5.    Land Tax. As long as Employee remains in the employ of eLoyalty, eLoyalty
      will, during the Applicable Term, reimburse Employee for the reasonable
      annual cost of Employee's land tax bill on Employee's current primary
      residence in Australia (which is the special tax incurred by Employee as
      Employee will not be living at such primary residence in Australia), which
      are above and beyond the normal real estate taxes Employee pays on such
      primary residence and which solely are attributable to Employee's absence
      from such residence as a result of Employee's relocation to the U.S. to
      work for eLoyalty.

6.    Visa Processing. As long as Employee remains in the employ of eLoyalty,
      eLoyalty will, during the Applicable Term, pay, or reimburse Employee, for
      reasonable costs to obtain the proper work authorization from the U.S.
      Immigration and Naturalization Office (INS) for Employee's U.S. relocation
      and any necessary dependent U.S. visas required for Employee's spouse and
      Employee's child in connection with their relocation to the U.S. as a
      result of Employee's employment by eLoyalty in the U.S.

                                       7

<PAGE>

7.    Taxes.

      (a)   Grossing up for Taxes. As long as Employee remains in the employ of
            eLoyalty, eLoyalty will, during the Initial Term of Employment,
            reimburse Employee for any incremental taxes actually incurred by
            Employee (both US and foreign) under the items set forth in
            Paragraphs 1 through 8 above. eLoyalty will calculate any
            incremental tax resulting from these items and gross-up Employee's
            compensation in an amount adequate to offset the increased tax cost.

      (b)   Tax Returns Preparation Costs.
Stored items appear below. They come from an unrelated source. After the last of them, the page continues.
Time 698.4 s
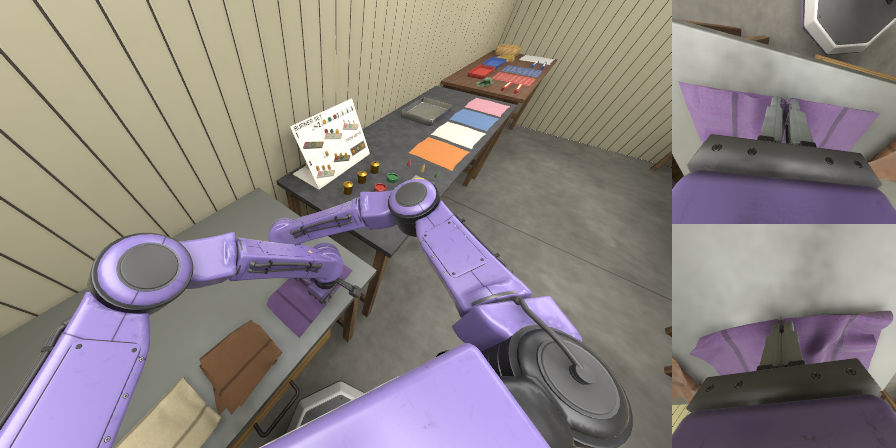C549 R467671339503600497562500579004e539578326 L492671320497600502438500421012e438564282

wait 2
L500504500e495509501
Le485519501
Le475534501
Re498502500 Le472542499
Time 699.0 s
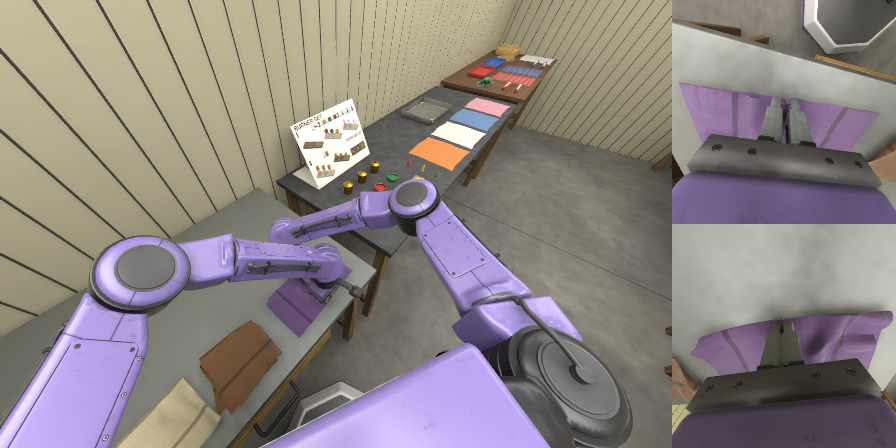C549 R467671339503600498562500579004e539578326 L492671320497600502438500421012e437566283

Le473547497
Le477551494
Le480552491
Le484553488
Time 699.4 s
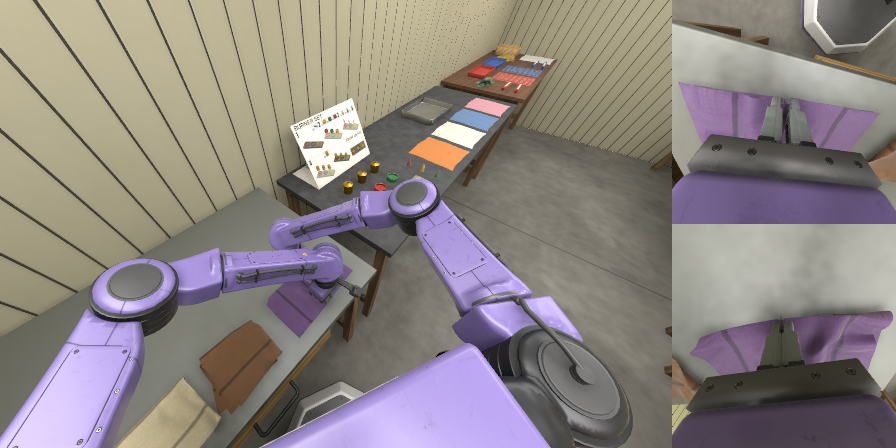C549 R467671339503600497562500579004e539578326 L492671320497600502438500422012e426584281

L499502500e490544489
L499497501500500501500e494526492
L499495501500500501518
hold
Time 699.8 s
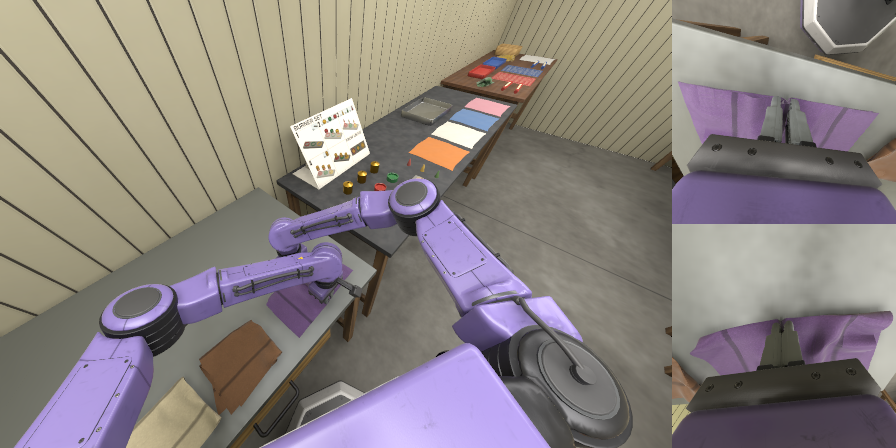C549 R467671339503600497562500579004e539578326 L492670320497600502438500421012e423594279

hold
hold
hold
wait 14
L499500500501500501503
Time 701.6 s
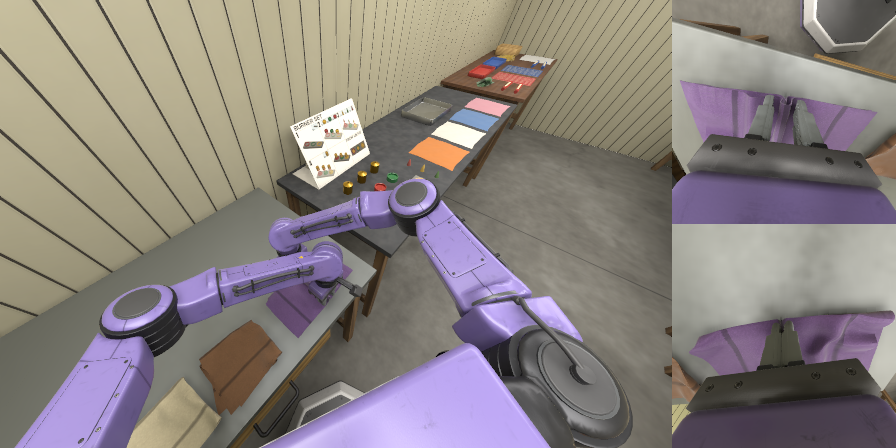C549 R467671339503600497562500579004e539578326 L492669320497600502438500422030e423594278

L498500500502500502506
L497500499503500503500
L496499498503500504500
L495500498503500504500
As long as Employee remains in the
            employ of eLoyalty, eLoyalty will, during the Initial Term of
            Employment, pay PriceWaterhouseCoopers (PWC) to prepare both
            Employee's annual U.S. and Australian income tax returns.

8.    Outplacement Assistance. If Employee's employment is terminated by
      eLoyalty for any reason other than for Serious Misconduct, eLoyalty will
      provide Employee with up to ninety (90) days of reasonable outplacement
      assistance, in the geography elected by the Employee, from the
      outplacement firm of Drake Beam (or another similar outplacement firm
      designated by eLoyalty) as such services are generally provided to
      terminated eLoyalty employees.